Gosler Maurits W, Testroote Mark, Morrenhof J W, Janzing Heinrich M J
Department of Surgery and Orthopaedic Surgery, Viecuri Medical Centre of Northern Limburg, Venlo,
Cochrane Database Syst Rev. 2012 Jan 18;1:CD008832. doi: 10.1002/14651858.CD008832.pub2.
Fractures of the shaft of the humerus account for 1% to 3% of all fractures in adults. The management of these fractures, including surgical intervention, varies widely.
To assess and compare the effects of surgical versus non-surgical intervention for non-pathological fractures of the humeral shaft in adults.
We searched the Cochrane Bone, Joint and Muscle Trauma Group Specialised Register, the Cochrane Central Register of Controlled Trials, MEDLINE, EMBASE, trial registers, and bibliographies of trial reports. The full search was conducted in October 2011.
Considered for inclusion were all randomised and quasi-randomised (method of allocating participants to a treatment which is not strictly random; e.g. by date of birth, hospital record number or alternation) controlled trials that compared surgical with non-surgical intervention for humeral shaft fractures in adults.

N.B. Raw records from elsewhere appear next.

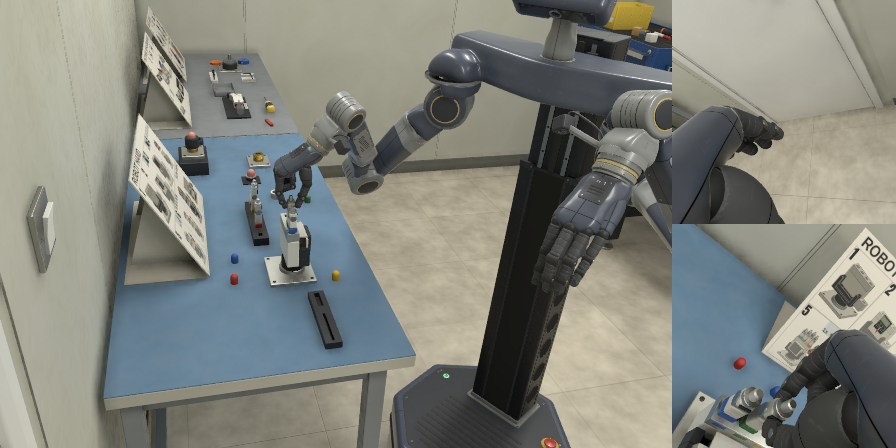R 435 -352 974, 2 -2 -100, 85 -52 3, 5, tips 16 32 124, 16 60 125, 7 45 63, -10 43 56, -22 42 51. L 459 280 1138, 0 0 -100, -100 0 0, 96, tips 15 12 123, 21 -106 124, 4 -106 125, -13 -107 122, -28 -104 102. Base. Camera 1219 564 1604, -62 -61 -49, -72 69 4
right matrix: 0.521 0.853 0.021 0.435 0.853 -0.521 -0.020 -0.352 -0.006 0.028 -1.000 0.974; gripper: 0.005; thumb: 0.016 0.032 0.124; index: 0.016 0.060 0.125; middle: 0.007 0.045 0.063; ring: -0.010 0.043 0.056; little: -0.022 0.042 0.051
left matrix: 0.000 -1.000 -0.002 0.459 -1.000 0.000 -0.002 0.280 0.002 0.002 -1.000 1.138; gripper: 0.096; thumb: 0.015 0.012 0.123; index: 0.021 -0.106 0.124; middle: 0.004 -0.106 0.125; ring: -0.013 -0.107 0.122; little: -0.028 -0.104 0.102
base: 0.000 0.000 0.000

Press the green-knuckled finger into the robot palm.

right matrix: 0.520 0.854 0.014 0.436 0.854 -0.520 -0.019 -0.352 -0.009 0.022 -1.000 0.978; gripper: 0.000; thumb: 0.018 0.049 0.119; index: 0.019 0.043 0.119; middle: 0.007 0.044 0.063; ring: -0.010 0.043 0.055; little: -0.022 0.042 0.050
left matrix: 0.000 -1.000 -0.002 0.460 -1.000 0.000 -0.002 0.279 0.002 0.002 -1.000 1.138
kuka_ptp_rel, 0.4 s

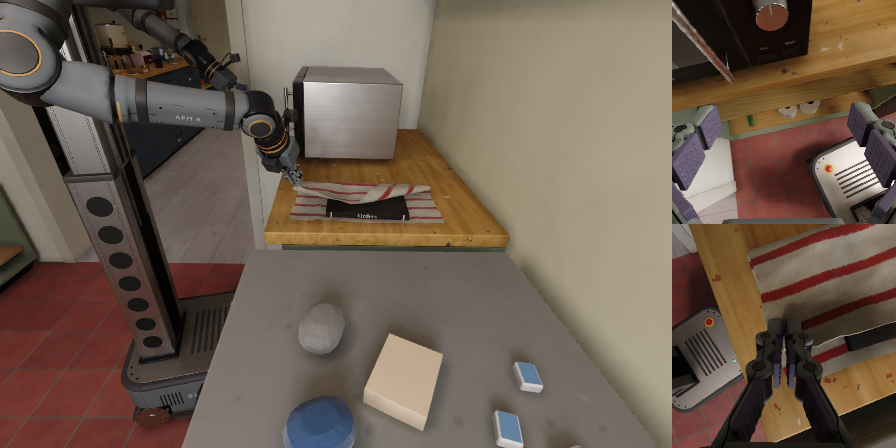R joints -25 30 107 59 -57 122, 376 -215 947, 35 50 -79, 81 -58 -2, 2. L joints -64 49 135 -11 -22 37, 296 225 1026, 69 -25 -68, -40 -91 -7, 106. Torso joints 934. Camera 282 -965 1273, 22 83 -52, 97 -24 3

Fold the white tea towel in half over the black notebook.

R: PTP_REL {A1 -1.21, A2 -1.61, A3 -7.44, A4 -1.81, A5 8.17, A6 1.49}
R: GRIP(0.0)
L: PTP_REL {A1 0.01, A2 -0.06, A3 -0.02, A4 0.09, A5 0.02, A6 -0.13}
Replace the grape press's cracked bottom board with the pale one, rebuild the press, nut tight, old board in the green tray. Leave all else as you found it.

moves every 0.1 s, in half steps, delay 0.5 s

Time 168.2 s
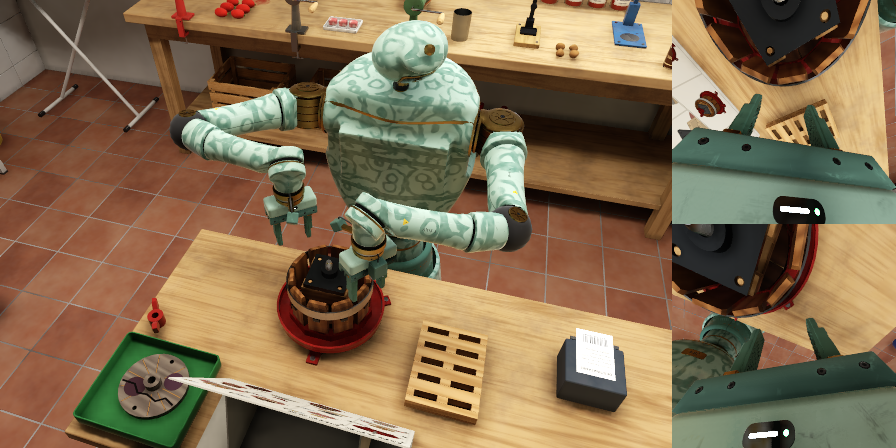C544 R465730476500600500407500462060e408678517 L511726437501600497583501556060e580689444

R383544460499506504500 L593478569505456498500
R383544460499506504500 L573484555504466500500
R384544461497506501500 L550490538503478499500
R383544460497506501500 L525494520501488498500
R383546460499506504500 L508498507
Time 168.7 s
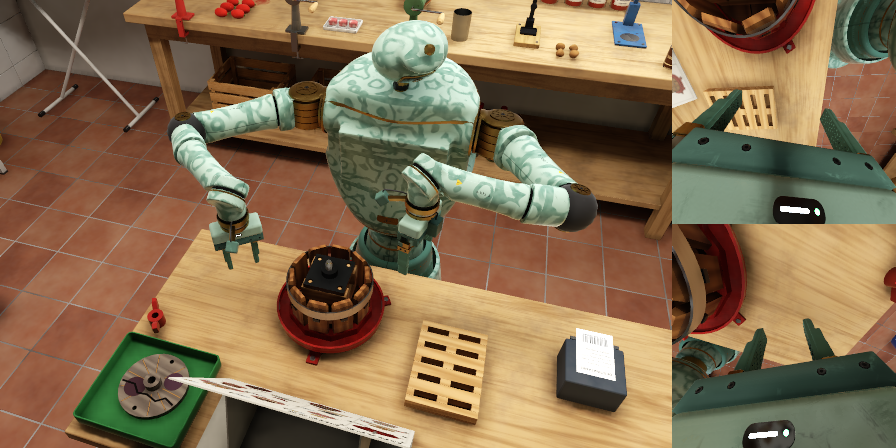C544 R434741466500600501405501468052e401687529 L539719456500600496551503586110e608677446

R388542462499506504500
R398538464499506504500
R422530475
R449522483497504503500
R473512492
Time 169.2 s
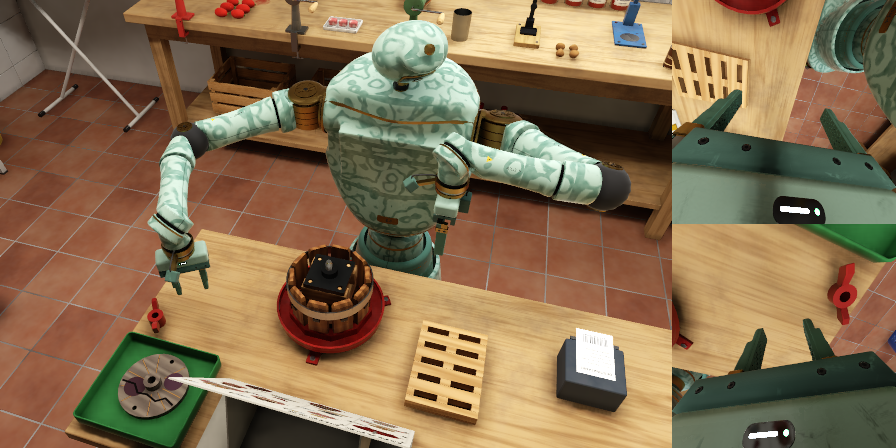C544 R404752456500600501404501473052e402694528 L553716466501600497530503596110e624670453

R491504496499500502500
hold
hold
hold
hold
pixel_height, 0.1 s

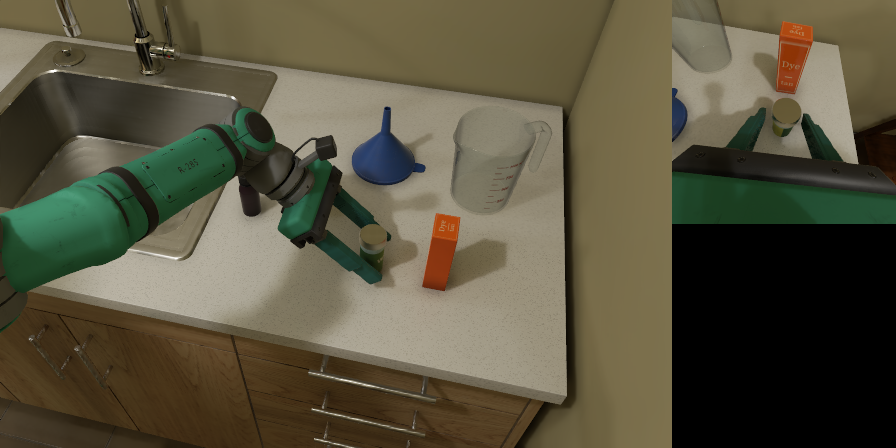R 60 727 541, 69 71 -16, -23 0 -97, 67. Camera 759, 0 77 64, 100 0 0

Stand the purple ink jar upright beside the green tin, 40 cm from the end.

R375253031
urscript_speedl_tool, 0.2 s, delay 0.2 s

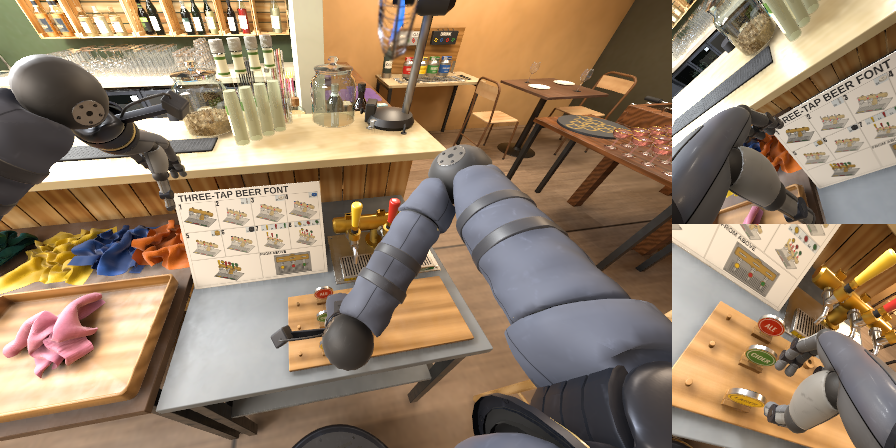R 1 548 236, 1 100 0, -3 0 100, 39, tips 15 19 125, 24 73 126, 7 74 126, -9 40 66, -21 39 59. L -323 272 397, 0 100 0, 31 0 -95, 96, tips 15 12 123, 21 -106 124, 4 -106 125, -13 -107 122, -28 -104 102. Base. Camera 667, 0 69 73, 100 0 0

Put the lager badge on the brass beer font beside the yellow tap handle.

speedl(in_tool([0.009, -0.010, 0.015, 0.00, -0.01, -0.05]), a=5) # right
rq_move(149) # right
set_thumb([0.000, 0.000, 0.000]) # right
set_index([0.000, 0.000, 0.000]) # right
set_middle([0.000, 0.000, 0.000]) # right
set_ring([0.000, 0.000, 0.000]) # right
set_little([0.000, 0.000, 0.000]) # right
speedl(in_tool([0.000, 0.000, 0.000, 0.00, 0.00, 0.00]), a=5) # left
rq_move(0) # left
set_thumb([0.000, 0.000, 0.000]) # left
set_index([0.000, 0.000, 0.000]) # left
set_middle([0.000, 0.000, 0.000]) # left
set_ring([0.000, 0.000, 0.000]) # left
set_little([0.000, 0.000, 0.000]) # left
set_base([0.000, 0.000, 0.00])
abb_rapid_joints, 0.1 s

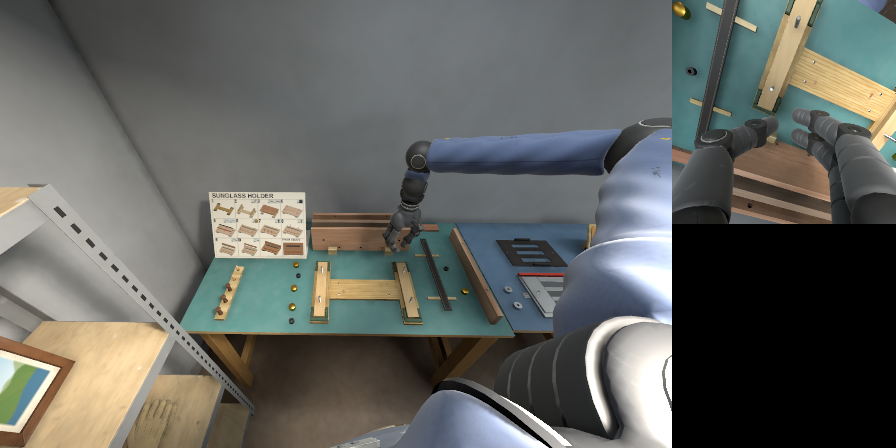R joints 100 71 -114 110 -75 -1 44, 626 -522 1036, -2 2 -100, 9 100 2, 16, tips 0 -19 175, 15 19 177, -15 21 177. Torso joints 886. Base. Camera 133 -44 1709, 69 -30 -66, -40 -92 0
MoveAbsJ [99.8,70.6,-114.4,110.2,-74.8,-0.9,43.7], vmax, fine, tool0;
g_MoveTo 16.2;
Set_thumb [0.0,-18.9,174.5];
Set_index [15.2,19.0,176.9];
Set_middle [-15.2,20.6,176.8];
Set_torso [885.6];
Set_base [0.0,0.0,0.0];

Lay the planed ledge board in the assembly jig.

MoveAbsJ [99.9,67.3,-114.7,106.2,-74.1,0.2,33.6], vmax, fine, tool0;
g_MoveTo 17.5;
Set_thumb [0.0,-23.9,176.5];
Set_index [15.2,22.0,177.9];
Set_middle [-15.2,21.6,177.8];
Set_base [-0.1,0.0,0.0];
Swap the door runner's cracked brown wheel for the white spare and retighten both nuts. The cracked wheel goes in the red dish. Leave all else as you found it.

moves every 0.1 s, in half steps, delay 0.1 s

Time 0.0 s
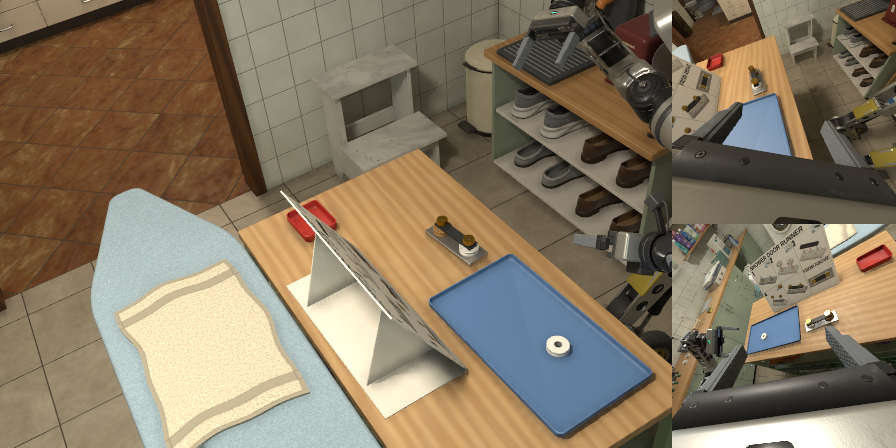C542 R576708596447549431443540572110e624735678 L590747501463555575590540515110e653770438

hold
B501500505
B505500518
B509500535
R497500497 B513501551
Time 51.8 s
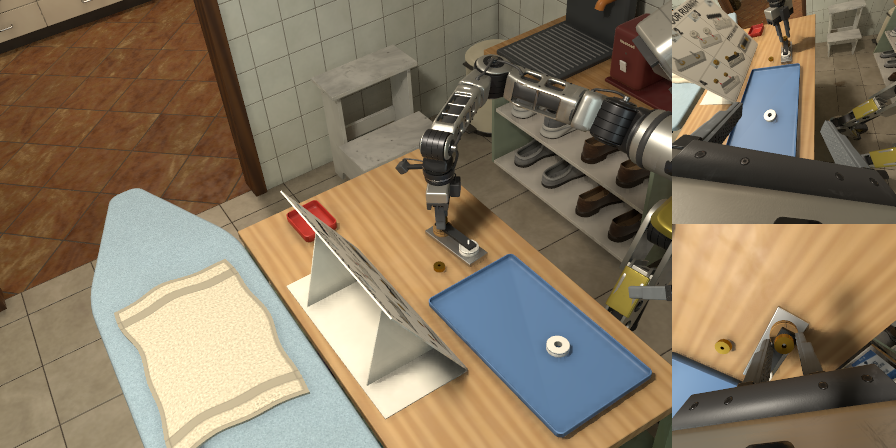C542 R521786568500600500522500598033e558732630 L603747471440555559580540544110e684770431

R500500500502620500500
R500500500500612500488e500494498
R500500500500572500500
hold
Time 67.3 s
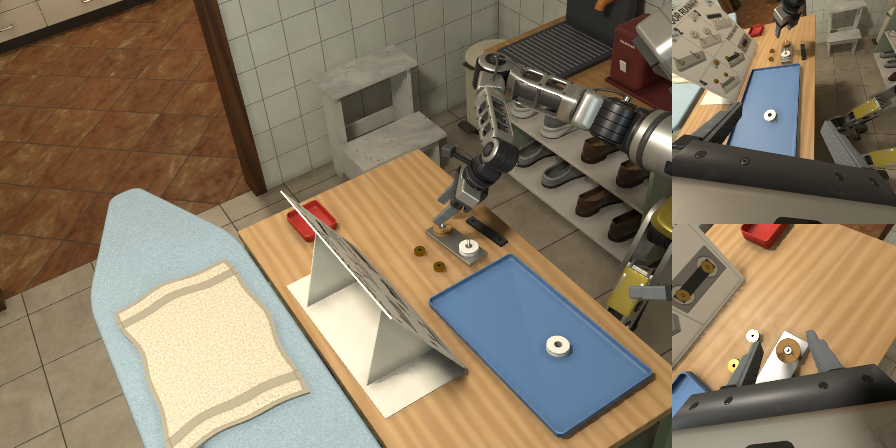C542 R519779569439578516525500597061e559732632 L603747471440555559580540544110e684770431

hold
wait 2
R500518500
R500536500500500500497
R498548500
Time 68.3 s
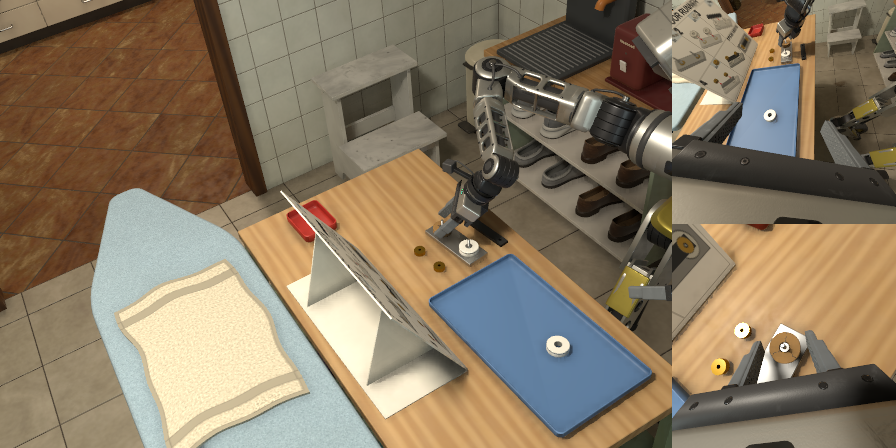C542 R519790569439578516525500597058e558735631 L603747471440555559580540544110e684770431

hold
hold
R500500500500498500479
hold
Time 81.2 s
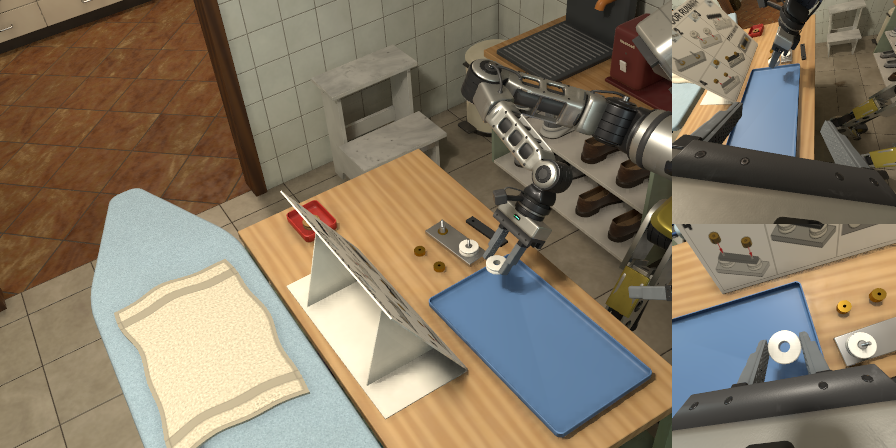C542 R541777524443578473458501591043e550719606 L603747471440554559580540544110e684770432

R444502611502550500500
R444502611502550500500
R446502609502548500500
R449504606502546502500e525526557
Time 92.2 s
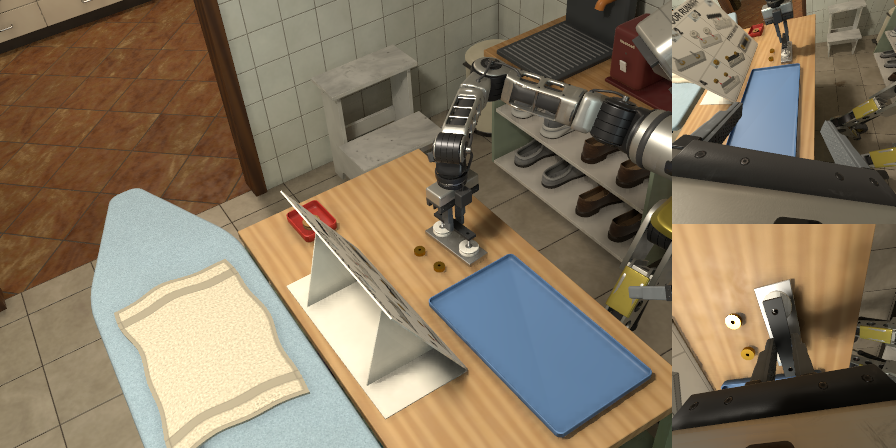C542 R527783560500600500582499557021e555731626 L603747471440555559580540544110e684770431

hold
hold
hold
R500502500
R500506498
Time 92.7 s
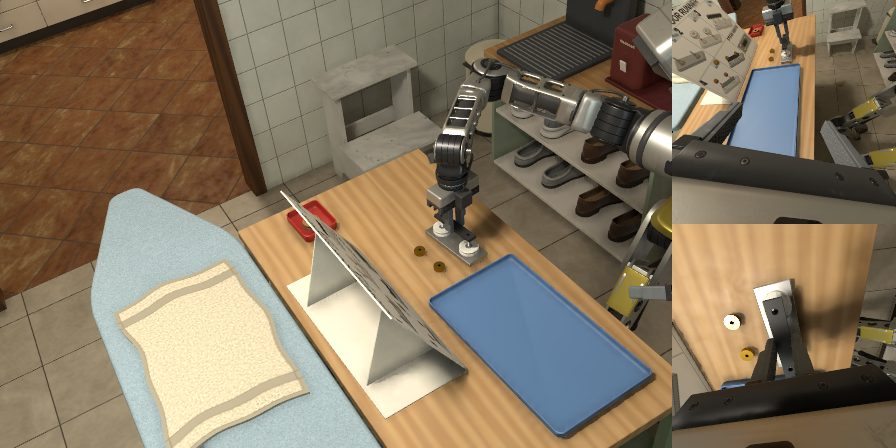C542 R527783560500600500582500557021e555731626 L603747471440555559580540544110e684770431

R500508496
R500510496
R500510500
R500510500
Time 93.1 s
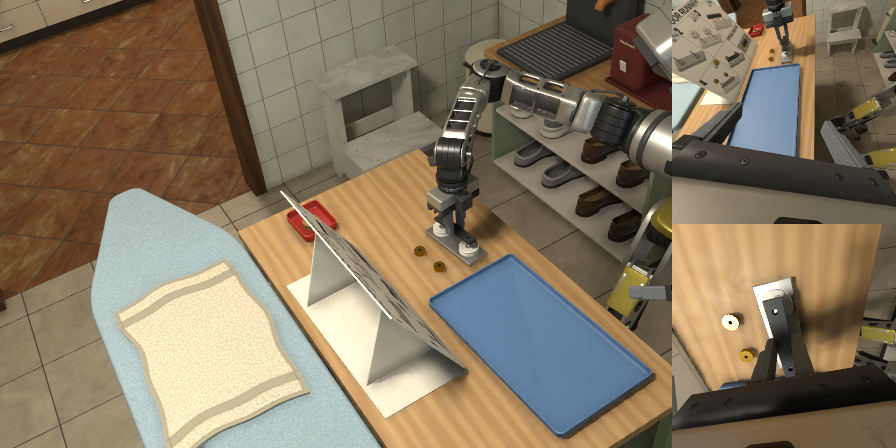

Two authors independently selected and assessed potential eligible studies for inclusion.
We found six completed studies that appeared to meet our inclusion criteria. After scrutiny, we excluded all six studies: five were retrospective studies and one was a prospective study without randomisation. We identified three potentially eligible ongoing studies, two of which involve randomisation of treatment allocation and one, which we excluded, that does not.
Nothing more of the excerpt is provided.